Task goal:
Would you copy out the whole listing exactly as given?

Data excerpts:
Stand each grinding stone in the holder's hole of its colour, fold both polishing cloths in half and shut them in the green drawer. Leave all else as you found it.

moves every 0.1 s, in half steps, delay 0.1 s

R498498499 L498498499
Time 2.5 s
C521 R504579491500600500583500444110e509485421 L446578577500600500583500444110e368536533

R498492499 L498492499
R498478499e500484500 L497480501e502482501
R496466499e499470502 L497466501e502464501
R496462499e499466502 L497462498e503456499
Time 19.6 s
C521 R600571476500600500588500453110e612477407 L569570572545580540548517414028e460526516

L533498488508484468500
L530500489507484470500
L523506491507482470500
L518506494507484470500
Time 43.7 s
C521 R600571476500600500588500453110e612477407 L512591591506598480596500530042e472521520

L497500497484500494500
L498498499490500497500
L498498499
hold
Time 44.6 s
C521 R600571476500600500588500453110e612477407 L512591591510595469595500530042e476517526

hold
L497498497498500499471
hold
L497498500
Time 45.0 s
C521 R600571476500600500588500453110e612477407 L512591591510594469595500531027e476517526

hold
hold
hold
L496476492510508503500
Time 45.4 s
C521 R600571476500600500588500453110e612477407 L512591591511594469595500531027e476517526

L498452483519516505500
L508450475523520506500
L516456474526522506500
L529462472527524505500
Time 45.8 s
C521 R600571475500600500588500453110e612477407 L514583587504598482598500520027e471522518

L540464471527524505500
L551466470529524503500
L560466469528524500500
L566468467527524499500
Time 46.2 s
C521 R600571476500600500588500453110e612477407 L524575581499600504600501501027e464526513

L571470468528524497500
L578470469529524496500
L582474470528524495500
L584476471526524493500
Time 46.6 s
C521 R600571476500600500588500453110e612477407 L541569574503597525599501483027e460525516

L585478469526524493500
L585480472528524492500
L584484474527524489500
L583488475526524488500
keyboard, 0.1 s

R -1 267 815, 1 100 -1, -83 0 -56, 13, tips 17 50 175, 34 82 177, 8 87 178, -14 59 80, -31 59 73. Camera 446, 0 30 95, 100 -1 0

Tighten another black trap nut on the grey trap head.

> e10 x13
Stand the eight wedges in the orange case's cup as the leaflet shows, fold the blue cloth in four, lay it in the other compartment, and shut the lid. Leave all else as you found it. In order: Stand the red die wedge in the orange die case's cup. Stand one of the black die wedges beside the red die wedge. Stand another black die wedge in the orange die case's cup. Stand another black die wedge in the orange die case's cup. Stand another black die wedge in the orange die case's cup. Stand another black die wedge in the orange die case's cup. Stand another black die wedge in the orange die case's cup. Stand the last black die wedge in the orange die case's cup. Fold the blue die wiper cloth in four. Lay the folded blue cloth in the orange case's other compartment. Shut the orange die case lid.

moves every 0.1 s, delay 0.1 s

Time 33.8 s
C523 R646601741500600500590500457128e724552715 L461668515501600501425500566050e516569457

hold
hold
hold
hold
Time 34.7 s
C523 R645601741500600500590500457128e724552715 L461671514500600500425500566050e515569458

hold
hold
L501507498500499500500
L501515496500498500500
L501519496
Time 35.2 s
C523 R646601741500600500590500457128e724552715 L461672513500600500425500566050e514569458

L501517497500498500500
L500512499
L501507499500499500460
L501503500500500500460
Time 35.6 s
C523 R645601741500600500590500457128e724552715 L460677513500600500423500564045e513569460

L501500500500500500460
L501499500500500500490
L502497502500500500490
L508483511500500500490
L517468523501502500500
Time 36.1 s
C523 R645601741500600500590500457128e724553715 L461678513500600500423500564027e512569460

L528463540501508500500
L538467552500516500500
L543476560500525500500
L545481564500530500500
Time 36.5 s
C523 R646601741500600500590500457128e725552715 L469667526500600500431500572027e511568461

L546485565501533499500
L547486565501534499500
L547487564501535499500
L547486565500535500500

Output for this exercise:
Stand each grinding stone in the holder's hole of its colour, fold both polishing cloths in half and shut them in the green drawer. Leave all else as you found it.

moves every 0.1 s, in half steps, delay 0.1 s

R498498499 L498498499
Time 2.5 s
C521 R504579491500600500583500444110e509485421 L446578577500600500583500444110e368536533

R498492499 L498492499
R498478499e500484500 L497480501e502482501
R496466499e499470502 L497466501e502464501
R496462499e499466502 L497462498e503456499
Time 19.6 s
C521 R600571476500600500588500453110e612477407 L569570572545580540548517414028e460526516

L533498488508484468500
L530500489507484470500
L523506491507482470500
L518506494507484470500
Time 43.7 s
C521 R600571476500600500588500453110e612477407 L512591591506598480596500530042e472521520

L497500497484500494500
L498498499490500497500
L498498499
hold
Time 44.6 s
C521 R600571476500600500588500453110e612477407 L512591591510595469595500530042e476517526

hold
L497498497498500499471
hold
L497498500
Time 45.0 s
C521 R600571476500600500588500453110e612477407 L512591591510594469595500531027e476517526

hold
hold
hold
L496476492510508503500
Time 45.4 s
C521 R600571476500600500588500453110e612477407 L512591591511594469595500531027e476517526

L498452483519516505500
L508450475523520506500
L516456474526522506500
L529462472527524505500
Time 45.8 s
C521 R600571475500600500588500453110e612477407 L514583587504598482598500520027e471522518

L540464471527524505500
L551466470529524503500
L560466469528524500500
L566468467527524499500
Time 46.2 s
C521 R600571476500600500588500453110e612477407 L524575581499600504600501501027e464526513

L571470468528524497500
L578470469529524496500
L582474470528524495500
L584476471526524493500
Time 46.6 s
C521 R600571476500600500588500453110e612477407 L541569574503597525599501483027e460525516

L585478469526524493500
L585480472528524492500
L584484474527524489500
L583488475526524488500
keyboard, 0.1 s

R -1 267 815, 1 100 -1, -83 0 -56, 13, tips 17 50 175, 34 82 177, 8 87 178, -14 59 80, -31 59 73. Camera 446, 0 30 95, 100 -1 0

Tighten another black trap nut on the grey trap head.

> e10 x13
Stand the eight wedges in the orange case's cup as the leaflet shows, fold the blue cloth in four, lay it in the other compartment, and shut the lid. Leave all else as you found it. In order: Stand the red die wedge in the orange die case's cup. Stand one of the black die wedges beside the red die wedge. Stand another black die wedge in the orange die case's cup. Stand another black die wedge in the orange die case's cup. Stand another black die wedge in the orange die case's cup. Stand another black die wedge in the orange die case's cup. Stand another black die wedge in the orange die case's cup. Stand the last black die wedge in the orange die case's cup. Fold the blue die wiper cloth in four. Lay the folded blue cloth in the orange case's other compartment. Shut the orange die case lid.

moves every 0.1 s, delay 0.1 s

Time 33.8 s
C523 R646601741500600500590500457128e724552715 L461668515501600501425500566050e516569457

hold
hold
hold
hold
Time 34.7 s
C523 R645601741500600500590500457128e724552715 L461671514500600500425500566050e515569458

hold
hold
L501507498500499500500
L501515496500498500500
L501519496
Time 35.2 s
C523 R646601741500600500590500457128e724552715 L461672513500600500425500566050e514569458

L501517497500498500500
L500512499
L501507499500499500460
L501503500500500500460
Time 35.6 s
C523 R645601741500600500590500457128e724552715 L460677513500600500423500564045e513569460

L501500500500500500460
L501499500500500500490
L502497502500500500490
L508483511500500500490
L517468523501502500500
Time 36.1 s
C523 R645601741500600500590500457128e724553715 L461678513500600500423500564027e512569460

L528463540501508500500
L538467552500516500500
L543476560500525500500
L545481564500530500500
Time 36.5 s
C523 R646601741500600500590500457128e725552715 L469667526500600500431500572027e511568461

L546485565501533499500
L547486565501534499500
L547487564501535499500
L547486565500535500500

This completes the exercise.